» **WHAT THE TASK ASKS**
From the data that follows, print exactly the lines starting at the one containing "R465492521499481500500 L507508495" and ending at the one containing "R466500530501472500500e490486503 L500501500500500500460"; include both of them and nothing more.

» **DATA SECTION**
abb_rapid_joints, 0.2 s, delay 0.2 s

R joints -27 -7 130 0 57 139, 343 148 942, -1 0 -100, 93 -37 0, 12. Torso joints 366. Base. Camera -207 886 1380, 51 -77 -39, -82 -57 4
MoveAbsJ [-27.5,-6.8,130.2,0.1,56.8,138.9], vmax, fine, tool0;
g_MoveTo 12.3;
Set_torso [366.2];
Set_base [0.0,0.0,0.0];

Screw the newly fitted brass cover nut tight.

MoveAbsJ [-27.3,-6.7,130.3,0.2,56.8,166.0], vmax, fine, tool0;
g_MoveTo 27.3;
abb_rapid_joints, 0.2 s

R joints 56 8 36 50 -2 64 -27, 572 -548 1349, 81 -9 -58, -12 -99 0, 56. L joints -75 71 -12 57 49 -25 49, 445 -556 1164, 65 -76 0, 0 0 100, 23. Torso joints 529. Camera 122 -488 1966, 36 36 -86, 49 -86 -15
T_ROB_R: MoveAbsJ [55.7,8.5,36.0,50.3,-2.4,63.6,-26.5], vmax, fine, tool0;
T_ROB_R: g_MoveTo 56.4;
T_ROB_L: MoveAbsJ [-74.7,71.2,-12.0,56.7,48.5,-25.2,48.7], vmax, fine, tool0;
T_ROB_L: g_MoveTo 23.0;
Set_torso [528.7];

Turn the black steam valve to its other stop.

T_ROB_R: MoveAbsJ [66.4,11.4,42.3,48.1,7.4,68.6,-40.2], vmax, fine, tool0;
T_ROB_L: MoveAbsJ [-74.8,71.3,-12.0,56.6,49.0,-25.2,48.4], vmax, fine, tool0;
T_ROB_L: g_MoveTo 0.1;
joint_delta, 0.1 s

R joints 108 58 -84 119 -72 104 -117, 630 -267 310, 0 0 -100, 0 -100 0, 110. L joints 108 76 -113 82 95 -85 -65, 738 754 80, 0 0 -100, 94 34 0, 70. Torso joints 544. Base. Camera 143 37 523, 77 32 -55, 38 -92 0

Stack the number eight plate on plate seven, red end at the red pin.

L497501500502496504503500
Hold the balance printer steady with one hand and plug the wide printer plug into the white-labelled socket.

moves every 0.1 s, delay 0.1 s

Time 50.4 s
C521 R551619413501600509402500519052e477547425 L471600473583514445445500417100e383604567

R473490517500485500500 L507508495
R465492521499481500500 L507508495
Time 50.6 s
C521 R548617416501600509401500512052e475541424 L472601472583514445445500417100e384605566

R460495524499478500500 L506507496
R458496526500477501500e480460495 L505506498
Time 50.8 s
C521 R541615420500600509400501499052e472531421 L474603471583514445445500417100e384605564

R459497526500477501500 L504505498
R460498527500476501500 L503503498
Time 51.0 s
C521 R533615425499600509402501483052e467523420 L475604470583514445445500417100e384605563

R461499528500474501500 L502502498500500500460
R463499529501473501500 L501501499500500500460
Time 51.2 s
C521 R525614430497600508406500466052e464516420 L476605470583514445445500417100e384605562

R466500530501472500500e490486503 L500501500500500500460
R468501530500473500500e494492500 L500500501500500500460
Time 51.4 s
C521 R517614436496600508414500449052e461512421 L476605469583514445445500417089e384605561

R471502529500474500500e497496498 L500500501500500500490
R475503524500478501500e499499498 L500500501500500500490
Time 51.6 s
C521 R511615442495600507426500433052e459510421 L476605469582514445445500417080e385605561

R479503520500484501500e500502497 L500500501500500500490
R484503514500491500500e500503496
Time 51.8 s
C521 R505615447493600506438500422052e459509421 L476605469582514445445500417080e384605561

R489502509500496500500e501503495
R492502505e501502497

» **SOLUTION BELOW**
R465492521499481500500 L507508495
Time 50.6 s
C521 R548617416501600509401500512052e475541424 L472601472583514445445500417100e384605566

R460495524499478500500 L506507496
R458496526500477501500e480460495 L505506498
Time 50.8 s
C521 R541615420500600509400501499052e472531421 L474603471583514445445500417100e384605564

R459497526500477501500 L504505498
R460498527500476501500 L503503498
Time 51.0 s
C521 R533615425499600509402501483052e467523420 L475604470583514445445500417100e384605563

R461499528500474501500 L502502498500500500460
R463499529501473501500 L501501499500500500460
Time 51.2 s
C521 R525614430497600508406500466052e464516420 L476605470583514445445500417100e384605562

R466500530501472500500e490486503 L500501500500500500460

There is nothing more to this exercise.